When the Janus platform is opened to third parties, Colle also wants to win US managers as clients, particularly those with ambitions to expand internationally. “We see the mid-tier managers as our target because these firms are the ones that still have more business to do overseas. Being mid-tier means they are not serviced as well as they could be by larger custodians – but mid-tier to us is in fact big.”

He believes BNP Paribas SS has grown faster than the rest of the asset-servicing industry in the past nine years. He also says some business has been turned away out of necessity. “We do not want to chew too much too quickly”.
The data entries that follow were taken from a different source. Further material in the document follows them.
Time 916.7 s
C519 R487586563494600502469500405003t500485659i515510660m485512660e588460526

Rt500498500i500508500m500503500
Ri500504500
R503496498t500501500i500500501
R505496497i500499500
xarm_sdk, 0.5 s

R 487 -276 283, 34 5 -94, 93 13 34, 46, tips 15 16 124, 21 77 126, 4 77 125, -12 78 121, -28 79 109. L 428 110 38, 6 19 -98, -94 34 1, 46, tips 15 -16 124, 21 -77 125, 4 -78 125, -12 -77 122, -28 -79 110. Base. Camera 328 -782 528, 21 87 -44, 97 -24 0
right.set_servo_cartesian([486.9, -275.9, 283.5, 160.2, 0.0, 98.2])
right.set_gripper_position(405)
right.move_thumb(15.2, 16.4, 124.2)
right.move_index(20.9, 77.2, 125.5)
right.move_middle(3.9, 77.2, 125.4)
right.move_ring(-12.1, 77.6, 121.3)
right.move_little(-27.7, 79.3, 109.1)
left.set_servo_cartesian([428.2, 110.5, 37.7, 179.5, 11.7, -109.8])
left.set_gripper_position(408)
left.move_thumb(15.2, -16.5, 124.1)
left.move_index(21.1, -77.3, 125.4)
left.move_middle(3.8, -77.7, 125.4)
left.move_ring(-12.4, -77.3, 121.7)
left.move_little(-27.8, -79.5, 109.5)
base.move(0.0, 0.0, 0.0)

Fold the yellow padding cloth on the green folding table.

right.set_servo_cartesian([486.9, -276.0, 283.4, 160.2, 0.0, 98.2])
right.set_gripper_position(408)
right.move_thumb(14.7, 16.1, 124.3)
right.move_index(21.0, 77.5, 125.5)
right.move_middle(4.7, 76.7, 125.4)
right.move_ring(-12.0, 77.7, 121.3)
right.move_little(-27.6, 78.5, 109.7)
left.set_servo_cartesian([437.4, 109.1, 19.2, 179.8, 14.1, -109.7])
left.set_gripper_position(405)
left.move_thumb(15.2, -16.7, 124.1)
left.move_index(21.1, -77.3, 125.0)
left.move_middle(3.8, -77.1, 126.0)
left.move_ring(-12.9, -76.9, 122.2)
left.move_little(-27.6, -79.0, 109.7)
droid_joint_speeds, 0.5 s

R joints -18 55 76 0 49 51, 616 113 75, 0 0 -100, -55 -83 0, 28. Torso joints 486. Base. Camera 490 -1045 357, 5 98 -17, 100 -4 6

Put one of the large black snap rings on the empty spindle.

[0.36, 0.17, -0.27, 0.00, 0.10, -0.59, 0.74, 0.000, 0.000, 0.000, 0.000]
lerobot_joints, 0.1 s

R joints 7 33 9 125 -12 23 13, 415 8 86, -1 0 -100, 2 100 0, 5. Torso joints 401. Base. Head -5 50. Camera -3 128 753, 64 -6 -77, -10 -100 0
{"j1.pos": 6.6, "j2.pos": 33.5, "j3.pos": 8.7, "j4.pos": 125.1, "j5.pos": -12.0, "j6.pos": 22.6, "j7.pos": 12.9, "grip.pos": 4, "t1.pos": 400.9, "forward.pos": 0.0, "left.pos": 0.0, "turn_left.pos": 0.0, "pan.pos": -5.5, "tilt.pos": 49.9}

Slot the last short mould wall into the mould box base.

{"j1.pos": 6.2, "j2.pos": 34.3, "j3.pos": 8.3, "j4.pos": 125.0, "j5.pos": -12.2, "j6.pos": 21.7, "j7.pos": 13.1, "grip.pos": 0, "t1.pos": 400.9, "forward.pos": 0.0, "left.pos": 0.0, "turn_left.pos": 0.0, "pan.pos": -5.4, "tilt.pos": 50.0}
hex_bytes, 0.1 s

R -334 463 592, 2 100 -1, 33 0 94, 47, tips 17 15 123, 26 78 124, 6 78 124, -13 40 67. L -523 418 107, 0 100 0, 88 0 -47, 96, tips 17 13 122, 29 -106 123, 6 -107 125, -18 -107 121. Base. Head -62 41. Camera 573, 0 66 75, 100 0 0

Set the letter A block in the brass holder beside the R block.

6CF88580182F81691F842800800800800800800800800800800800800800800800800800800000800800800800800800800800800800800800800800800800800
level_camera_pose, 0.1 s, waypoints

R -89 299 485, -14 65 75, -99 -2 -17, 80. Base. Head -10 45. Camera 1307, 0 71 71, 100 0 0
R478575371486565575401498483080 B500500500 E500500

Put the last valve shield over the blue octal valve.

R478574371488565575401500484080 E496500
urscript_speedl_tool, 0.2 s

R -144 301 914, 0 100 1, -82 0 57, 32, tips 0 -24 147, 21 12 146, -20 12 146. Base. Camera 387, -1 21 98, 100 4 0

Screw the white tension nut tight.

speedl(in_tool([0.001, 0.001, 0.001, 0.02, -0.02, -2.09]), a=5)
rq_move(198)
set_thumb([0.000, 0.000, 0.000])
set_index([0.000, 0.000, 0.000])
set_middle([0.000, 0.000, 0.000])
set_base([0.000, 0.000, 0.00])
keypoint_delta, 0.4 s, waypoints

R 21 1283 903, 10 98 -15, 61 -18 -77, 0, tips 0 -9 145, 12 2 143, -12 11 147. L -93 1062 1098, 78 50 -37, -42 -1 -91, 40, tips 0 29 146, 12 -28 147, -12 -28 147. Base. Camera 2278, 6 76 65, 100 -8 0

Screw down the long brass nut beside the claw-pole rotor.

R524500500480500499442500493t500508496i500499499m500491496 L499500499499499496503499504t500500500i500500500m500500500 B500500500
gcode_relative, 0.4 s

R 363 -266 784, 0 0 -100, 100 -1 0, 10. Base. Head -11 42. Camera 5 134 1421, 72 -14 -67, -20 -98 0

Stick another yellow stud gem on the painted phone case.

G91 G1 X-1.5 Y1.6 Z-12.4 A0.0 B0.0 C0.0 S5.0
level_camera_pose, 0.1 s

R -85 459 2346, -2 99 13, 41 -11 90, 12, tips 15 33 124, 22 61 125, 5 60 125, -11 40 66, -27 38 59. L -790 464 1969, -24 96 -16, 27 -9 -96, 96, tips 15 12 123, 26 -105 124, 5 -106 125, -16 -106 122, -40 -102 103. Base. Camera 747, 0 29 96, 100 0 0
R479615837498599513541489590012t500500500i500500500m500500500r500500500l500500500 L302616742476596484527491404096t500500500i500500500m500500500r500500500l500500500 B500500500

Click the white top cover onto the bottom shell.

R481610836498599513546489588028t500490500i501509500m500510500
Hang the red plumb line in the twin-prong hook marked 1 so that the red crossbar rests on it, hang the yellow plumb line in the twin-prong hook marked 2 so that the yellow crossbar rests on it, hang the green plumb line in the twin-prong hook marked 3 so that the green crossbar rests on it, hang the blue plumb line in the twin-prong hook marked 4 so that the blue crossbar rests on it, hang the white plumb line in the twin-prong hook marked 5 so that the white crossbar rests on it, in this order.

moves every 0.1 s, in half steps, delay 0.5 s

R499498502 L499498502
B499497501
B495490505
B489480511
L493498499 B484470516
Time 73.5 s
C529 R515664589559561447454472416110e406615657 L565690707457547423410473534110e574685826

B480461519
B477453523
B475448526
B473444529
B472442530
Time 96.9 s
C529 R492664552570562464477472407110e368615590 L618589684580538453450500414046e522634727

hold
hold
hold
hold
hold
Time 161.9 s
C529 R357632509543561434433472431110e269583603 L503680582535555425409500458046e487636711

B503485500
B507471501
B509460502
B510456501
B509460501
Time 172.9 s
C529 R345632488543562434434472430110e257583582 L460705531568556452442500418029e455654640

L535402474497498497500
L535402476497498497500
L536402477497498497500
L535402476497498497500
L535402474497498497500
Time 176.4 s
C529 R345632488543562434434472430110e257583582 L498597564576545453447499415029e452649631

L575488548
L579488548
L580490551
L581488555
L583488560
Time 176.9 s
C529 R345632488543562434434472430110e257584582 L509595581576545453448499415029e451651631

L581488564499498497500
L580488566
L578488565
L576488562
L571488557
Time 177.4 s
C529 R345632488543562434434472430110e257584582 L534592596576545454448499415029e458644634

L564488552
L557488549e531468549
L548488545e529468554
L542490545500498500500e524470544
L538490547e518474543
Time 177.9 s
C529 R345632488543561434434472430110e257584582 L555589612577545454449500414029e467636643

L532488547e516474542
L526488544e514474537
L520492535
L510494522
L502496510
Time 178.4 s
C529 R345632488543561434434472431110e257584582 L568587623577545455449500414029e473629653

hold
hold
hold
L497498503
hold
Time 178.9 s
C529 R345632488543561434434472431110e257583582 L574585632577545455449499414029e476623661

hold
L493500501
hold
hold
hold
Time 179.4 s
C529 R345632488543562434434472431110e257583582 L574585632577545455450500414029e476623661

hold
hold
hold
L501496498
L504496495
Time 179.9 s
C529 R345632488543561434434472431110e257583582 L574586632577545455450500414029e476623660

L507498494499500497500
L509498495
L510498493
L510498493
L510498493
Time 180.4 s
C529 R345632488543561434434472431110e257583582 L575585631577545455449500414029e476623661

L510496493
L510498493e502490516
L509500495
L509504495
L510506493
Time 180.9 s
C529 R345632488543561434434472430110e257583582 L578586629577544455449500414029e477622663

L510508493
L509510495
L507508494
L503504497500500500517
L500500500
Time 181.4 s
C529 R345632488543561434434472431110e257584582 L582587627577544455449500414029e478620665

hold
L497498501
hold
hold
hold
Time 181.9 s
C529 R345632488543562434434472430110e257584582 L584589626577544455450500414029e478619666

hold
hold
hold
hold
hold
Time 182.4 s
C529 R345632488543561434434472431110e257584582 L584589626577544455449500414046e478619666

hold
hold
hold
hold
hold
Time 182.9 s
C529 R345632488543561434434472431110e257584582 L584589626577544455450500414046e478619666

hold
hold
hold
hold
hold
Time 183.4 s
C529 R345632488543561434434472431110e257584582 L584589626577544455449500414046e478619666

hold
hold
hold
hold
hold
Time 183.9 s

In the third quarter of 2018, BNP Paribas Securities Services saw revenues of €503 million, an increase of 5.6% on the same quarter in 2017. Excluding the effect of the transfer of a correspondent banking business from the French bank’s corporate banking arm, revenues were up by 2.7% as a result of business growth and new mandates.

According to the company’s results, assets under custody/administration were up 2.1% compared to September 30, 2017 and the number of transactions had risen 2.5%. Asset servicing is a market growing at 5% per annum, Colle adds, and says that the first and second quarters of 2018 were the “best-ever quarters for the whole industry”, thanks in part to net interest earnings on cash balances held for clients.

“The higher the rates, the more potential for spreads to be higher,” he says, with reference to upwardly moving central bank rates. “When rates are zero, it’s hard for custodians to extract 25 basis points of spread. Custodians have been very squeezed by rates and still are in Europe, though less and less in the US.”

In virtually any ranking you will find of assets under custody/administration, BNP Paribas has for years been the top European player. Globally, it falls into fifth place behind Bank of New York Mellon, State Street, JP Morgan and Citigroup. At the end of the third quarter of 2018, it had $13.8 trillion of assets under custody – lagging behind Citi’s $18 trillion, according to Trefis data (see table, previous page).

“Eight to nine years ago, we were not even half the size of Citi in asset terms, but today we are three-quarters the size,” Colle adds.

Overtaking Citi would be a milestone. He downplays this when asked – but does say that in 2017, based on reported revenue figures for the fourth quarter in dollars, BNP Paribas Securities Services was “a whisker above” its rival.